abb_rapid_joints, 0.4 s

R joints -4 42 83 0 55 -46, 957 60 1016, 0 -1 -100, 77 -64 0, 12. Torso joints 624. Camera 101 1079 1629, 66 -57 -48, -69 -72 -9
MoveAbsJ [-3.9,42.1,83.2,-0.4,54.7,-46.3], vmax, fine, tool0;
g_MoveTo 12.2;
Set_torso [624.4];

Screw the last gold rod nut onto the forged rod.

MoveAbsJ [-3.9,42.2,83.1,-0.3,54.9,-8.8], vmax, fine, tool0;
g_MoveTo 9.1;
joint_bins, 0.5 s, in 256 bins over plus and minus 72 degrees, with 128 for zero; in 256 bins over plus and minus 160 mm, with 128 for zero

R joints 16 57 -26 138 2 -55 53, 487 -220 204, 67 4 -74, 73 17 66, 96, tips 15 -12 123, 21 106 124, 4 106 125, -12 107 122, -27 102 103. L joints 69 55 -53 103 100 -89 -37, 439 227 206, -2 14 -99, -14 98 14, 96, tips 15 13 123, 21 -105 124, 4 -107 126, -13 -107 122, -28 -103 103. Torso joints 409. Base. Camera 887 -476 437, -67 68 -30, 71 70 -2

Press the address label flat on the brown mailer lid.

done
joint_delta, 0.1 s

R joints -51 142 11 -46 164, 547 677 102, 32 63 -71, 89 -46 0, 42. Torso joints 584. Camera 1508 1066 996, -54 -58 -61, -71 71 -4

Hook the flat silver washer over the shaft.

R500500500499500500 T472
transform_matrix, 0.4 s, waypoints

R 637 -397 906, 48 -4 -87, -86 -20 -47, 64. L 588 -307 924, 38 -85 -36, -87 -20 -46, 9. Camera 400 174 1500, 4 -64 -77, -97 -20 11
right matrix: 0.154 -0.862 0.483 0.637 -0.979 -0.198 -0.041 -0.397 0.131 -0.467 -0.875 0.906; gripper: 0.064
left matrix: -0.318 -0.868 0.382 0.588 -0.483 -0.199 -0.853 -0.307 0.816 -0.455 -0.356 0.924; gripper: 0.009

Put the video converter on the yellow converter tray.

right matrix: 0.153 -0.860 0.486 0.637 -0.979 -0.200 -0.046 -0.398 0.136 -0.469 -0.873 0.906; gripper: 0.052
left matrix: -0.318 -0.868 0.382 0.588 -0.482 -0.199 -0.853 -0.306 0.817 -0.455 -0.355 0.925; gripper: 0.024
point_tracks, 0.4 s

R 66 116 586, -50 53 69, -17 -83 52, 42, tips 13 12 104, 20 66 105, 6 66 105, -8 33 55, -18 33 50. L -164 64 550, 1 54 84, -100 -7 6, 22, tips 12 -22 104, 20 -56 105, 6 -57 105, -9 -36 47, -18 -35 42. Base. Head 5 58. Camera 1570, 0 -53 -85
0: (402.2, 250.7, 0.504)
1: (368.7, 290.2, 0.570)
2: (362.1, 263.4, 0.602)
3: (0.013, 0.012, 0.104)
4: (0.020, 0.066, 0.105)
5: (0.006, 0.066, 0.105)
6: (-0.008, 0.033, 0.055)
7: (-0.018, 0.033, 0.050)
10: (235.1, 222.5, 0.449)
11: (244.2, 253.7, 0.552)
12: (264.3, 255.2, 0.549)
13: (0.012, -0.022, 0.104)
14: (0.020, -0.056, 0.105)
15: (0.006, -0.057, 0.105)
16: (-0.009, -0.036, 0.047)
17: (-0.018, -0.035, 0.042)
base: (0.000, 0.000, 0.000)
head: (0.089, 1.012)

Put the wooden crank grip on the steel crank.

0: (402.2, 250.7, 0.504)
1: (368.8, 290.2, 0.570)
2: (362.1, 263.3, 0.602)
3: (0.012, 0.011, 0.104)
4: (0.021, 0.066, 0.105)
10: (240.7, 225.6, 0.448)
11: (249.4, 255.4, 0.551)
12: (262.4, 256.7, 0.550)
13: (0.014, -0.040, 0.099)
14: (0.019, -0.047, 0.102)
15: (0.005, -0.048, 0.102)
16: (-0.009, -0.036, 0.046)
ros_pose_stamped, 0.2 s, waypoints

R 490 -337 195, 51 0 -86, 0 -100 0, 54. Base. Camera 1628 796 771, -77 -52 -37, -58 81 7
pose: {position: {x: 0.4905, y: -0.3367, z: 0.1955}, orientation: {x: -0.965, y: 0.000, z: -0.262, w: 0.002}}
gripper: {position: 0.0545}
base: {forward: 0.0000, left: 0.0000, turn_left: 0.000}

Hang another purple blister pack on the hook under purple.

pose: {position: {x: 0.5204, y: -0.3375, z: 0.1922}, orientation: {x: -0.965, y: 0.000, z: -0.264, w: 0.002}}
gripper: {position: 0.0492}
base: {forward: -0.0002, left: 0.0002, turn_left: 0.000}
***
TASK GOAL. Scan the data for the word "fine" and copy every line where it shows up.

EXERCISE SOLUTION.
MoveAbsJ [-3.9,42.1,83.2,-0.4,54.7,-46.3], vmax, fine, tool0;
MoveAbsJ [-3.9,42.2,83.1,-0.3,54.9,-8.8], vmax, fine, tool0;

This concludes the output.